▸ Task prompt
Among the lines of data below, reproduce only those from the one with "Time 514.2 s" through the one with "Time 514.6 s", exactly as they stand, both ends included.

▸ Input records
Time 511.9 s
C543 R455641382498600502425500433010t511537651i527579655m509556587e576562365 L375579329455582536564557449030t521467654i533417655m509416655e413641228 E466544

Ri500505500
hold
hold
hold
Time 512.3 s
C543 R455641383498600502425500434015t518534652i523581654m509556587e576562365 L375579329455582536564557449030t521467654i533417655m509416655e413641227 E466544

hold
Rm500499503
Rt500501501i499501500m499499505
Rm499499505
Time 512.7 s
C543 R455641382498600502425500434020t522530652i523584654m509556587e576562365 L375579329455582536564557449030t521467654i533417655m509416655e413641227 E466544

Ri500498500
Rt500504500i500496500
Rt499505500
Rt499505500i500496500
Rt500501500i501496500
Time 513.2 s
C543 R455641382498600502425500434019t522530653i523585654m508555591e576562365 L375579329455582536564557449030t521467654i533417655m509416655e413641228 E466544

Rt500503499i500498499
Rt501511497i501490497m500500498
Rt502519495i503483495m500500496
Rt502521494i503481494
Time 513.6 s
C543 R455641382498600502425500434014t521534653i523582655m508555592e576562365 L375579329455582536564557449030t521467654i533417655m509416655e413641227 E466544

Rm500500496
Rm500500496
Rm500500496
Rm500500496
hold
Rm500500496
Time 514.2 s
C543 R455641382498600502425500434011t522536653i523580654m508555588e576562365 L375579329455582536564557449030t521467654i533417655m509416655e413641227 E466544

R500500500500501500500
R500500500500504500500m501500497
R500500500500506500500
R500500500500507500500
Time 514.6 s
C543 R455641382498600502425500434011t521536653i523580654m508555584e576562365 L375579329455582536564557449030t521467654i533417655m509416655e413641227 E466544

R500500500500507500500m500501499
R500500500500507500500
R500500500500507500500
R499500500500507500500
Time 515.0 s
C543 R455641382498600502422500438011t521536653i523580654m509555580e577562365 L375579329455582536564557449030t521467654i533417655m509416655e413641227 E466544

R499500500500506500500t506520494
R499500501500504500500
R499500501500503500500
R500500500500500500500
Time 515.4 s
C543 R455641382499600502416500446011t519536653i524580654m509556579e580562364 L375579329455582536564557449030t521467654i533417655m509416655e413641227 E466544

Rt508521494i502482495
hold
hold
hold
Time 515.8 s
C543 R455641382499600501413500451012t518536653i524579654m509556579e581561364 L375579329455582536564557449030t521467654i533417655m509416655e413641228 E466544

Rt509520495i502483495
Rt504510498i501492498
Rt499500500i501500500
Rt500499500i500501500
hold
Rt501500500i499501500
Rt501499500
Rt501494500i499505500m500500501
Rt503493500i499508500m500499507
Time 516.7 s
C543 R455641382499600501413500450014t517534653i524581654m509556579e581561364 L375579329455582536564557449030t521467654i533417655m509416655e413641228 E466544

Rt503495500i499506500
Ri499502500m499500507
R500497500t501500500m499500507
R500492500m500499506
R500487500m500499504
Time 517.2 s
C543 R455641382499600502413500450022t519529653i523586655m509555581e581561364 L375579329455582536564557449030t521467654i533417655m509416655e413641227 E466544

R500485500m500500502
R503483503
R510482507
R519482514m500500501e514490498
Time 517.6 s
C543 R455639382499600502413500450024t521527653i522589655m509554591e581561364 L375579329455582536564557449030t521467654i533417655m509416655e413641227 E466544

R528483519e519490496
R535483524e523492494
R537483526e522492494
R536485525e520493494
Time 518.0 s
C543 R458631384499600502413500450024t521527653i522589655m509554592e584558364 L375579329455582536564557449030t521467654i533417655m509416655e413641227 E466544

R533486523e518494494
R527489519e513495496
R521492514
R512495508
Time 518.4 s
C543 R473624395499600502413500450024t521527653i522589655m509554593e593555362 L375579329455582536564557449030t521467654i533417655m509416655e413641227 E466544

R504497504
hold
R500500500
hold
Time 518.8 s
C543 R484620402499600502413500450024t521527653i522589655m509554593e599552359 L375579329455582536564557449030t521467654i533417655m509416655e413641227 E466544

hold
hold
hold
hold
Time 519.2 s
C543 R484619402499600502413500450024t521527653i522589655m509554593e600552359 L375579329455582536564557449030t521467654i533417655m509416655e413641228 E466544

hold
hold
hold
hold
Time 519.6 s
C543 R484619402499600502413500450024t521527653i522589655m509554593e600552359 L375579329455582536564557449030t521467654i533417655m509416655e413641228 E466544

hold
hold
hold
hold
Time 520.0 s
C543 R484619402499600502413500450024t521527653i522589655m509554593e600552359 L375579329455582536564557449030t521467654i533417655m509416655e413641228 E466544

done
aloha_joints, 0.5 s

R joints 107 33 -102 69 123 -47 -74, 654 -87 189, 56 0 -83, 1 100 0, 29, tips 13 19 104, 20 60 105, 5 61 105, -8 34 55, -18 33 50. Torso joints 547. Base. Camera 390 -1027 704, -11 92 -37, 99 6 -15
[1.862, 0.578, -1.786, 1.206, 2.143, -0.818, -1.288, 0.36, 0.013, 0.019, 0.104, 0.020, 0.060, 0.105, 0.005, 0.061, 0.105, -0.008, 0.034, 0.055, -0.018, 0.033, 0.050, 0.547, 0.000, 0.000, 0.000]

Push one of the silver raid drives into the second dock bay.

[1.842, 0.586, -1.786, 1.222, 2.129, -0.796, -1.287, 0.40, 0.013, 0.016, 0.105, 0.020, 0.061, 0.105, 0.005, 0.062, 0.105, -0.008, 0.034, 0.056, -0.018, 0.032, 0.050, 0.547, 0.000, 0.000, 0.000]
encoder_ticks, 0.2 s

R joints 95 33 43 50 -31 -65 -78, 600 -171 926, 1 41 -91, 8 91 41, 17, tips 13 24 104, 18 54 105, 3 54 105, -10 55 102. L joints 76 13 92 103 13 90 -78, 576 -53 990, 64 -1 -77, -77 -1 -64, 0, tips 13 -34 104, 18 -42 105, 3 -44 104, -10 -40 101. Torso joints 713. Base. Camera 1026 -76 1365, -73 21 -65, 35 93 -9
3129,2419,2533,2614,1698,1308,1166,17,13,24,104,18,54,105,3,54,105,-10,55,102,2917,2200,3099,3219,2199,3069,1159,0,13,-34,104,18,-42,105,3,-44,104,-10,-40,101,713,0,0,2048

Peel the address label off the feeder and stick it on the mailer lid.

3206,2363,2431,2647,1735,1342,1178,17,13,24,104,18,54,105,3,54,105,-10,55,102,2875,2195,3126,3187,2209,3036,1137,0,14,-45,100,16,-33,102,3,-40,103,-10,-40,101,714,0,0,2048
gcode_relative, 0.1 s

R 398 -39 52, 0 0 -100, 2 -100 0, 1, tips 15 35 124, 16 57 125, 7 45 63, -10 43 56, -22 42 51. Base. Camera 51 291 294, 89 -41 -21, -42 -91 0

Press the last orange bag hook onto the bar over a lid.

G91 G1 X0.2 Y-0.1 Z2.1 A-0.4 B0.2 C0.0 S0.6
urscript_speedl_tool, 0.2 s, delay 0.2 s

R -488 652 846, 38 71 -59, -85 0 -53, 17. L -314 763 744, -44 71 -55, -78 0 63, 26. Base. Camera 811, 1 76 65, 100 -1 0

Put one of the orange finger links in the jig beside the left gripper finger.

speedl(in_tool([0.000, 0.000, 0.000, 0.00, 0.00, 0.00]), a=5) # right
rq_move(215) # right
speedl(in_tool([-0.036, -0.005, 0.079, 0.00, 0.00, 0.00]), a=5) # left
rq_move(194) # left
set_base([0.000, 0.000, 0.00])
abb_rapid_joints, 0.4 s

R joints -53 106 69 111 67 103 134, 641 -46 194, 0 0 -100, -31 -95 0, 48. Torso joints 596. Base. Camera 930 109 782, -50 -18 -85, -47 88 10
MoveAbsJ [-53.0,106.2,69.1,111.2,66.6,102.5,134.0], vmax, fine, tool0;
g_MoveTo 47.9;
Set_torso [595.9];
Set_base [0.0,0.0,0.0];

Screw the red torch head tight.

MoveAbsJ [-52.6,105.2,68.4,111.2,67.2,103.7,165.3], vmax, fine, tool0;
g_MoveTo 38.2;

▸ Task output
Time 514.2 s
C543 R455641382498600502425500434011t522536653i523580654m508555588e576562365 L375579329455582536564557449030t521467654i533417655m509416655e413641227 E466544

R500500500500501500500
R500500500500504500500m501500497
R500500500500506500500
R500500500500507500500
Time 514.6 s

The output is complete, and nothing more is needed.